Several factors influence the speed of your search system:

  • Model size
    Pipelines with large models are slower. With LLMs, it’s often a tradeoff between speed and performance. Large models, like GPT-5, may give better answers than smaller models, but they’re also much slower because of their size.
  • Where your model runs
    You can run models locally, on your machine, or remotely, through API. Small models used with Retrievers or Readers are faster to run locally because they don’t need much power. Large models, like ChatGPT or GPT-4, need dedicated and optimized hardware, and running them remotely is usually faster.
  • Pipeline configuration
    Some components or their settings can slow your pipeline. For example, a Ranker improves the results but also slows the system down. The same goes for a Reader with a high top_k value. It’s often about finding the balance between speed and performance.
  • The length of generated responses
    For generative QA pipelines, the number of tokens you want the model to generate as an answer influences your system's speed. The longer the answer, the slower the system.

Optimizing the speed of your pipeline is all about finding the balance among these factors.

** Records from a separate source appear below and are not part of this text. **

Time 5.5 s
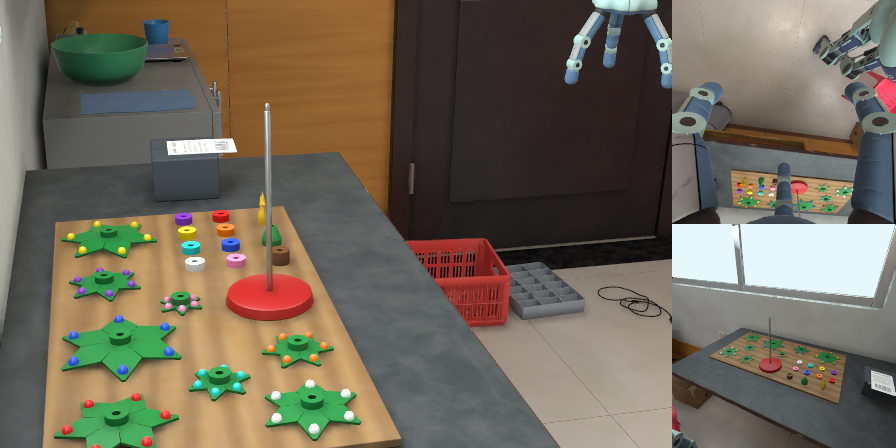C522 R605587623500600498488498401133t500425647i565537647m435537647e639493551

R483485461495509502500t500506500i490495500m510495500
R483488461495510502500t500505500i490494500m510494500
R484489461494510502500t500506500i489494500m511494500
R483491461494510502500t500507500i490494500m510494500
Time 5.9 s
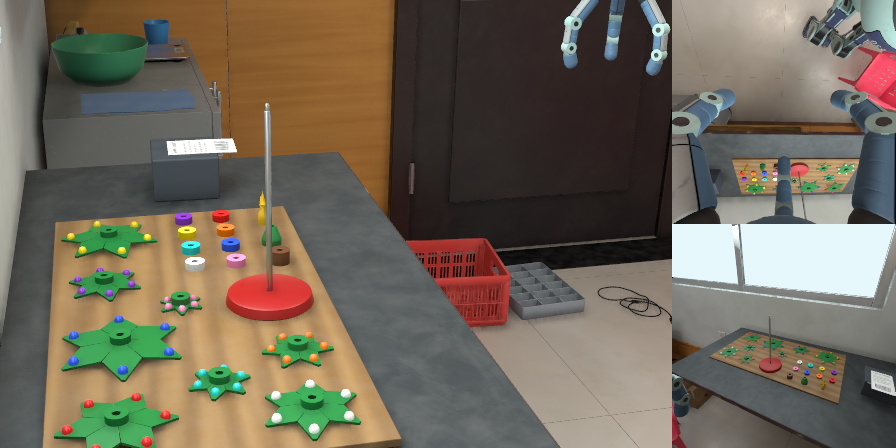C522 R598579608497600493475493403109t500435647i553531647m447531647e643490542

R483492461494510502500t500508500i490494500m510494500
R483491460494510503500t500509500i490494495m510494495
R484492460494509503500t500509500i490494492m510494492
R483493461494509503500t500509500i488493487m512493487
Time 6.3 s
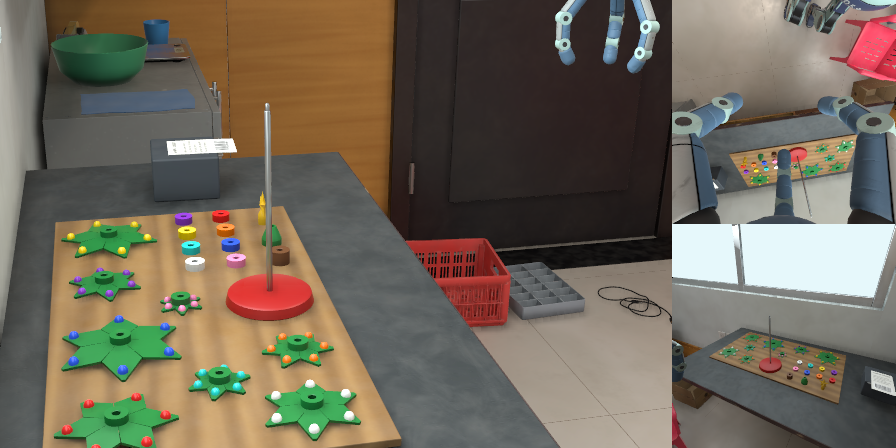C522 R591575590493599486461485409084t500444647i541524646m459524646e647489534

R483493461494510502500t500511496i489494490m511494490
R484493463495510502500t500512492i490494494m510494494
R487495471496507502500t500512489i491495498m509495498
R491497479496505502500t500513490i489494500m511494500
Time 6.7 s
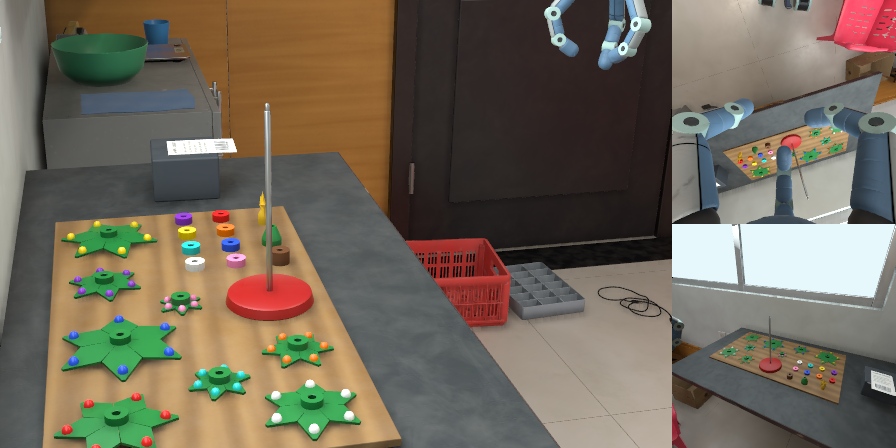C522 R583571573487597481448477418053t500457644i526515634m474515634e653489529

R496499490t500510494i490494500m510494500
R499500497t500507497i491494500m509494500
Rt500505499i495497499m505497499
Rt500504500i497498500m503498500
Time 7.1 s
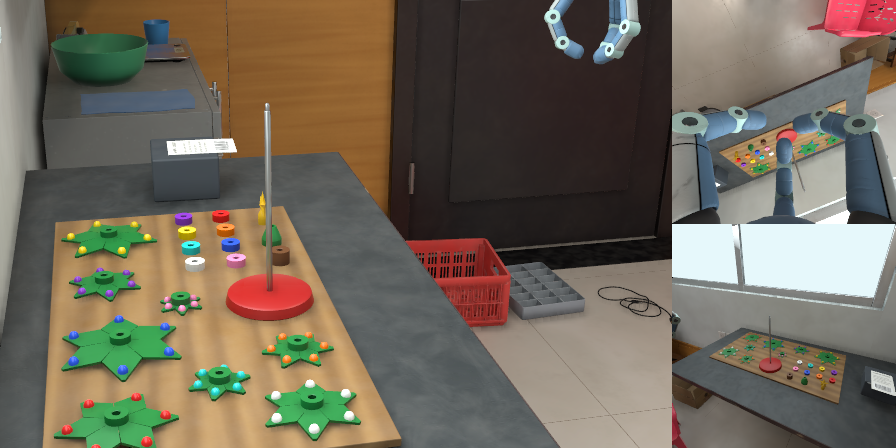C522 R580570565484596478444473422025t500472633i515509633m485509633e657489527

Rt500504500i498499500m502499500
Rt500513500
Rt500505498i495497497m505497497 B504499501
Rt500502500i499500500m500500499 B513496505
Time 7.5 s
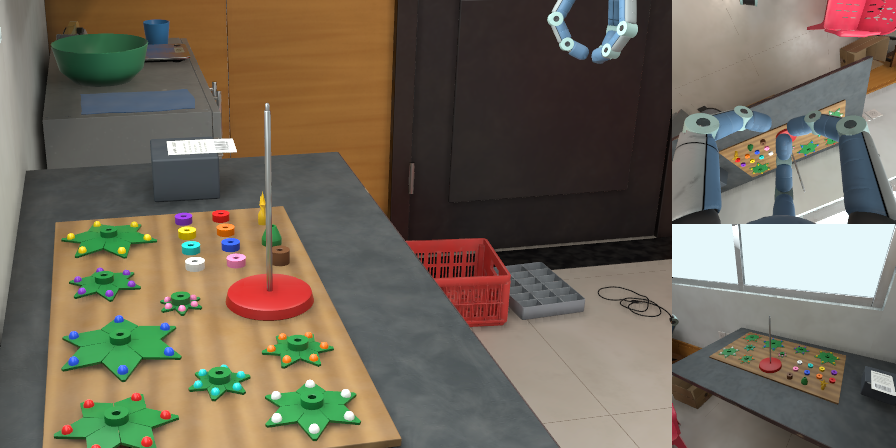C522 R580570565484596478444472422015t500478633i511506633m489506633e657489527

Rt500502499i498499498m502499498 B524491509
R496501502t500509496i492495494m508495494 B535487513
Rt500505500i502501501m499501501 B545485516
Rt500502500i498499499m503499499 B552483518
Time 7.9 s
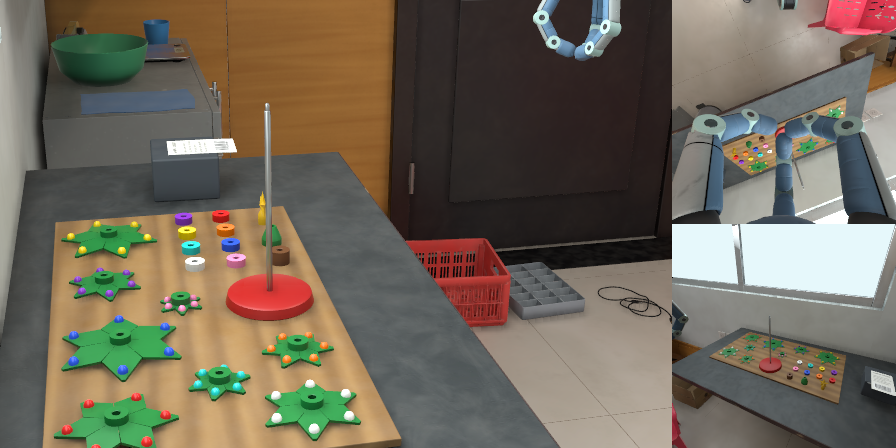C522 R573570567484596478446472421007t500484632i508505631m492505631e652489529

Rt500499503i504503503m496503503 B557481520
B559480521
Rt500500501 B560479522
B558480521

It involves choosing the right-sized model, running it where it’s fastest, and finding a configuration with optimal performance.

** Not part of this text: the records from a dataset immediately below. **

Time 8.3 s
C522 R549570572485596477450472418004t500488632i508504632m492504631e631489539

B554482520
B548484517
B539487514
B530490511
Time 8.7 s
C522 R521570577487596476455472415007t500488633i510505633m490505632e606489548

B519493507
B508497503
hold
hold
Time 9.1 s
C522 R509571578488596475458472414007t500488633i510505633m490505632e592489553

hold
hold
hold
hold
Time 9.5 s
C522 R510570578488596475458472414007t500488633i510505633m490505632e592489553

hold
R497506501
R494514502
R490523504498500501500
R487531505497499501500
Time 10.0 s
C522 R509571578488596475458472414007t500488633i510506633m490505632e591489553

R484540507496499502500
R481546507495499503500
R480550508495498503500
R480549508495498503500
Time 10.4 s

If your pipeline contains components that work better on a GPU, turn on GPU acceleration. For details, see Enable GPU Acceleration for Pipelines.

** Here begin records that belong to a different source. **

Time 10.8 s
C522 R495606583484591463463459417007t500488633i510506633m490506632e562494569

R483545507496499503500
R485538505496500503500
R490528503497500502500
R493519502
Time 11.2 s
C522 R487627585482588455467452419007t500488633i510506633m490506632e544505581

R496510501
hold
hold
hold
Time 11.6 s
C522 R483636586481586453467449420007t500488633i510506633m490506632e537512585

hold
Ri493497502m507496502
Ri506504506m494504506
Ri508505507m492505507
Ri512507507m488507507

Pipeline Details Dashboard

The Haystack Enterprise Platform dashboard gives you basic information about your pipeline, such as the average response time or the number of searches ran. To check what queries were asked, the top answers, and how long it took to find them, click the pipeline's name on the Pipelines page. This brings you to Pipeline Details, where you can view all the information about your pipeline.

Overview

The Pipeline Overview shows a KPI dashboard with key performance metrics in an easy-to-read format:

  • Total queries: Total number of queries your pipeline processed. This metric helps you understand usage patterns and traffic volume.
  • Documents: Total number of documents indexed for this pipeline.
  • Feedback coverage: Percentage of queries that received user feedback. Higher feedback coverage gives you better insights into pipeline performance. If this shows "N/A", it means no feedback was given yet.
  • Average response time: Average time it took to generate a response. Monitor this metric to identify performance issues or improvements after configuration changes.
  • Minimum inference time: The fastest response time recorded across all queries. This helps you understand your pipeline's best case performance.
  • Maximum inference time: The slowest response time recorded across all queries. Use this metric to identify potential performance bottlenecks or outliers.
  • Query volume: Number of queries your pipeline processed over the last 7 days.
  • Feedback distribution: Distribution of feedback received for the pipeline's responses.
  • Query Activity Heatmap: Shows when your pipeline is most active by displaying query volume across hours and days. This helps you understand usage patterns, identify peak activity period, or plan maintenance windows.

Search History

For detailed performance analysis, use the Search History tab to review individual queries and responses. You can customize the table to show different columns, you can also view the conversation history for each query.

Use this information to identify slow queries, improve answer quality, and understand user needs. Download the search history as a CSV file for further analysis.

Logs

Check pipeline logs to see what happened since it was deployed. You can view the logs on the Pipeline Details page (just click the pipeline name to get there). Expand messages for more details and possible actions.

Traces

Haystack Platform supports tracing with Langfuse and Weights & Biases' Weave. To learn how to set up tracing, see Trace Your Pipelines.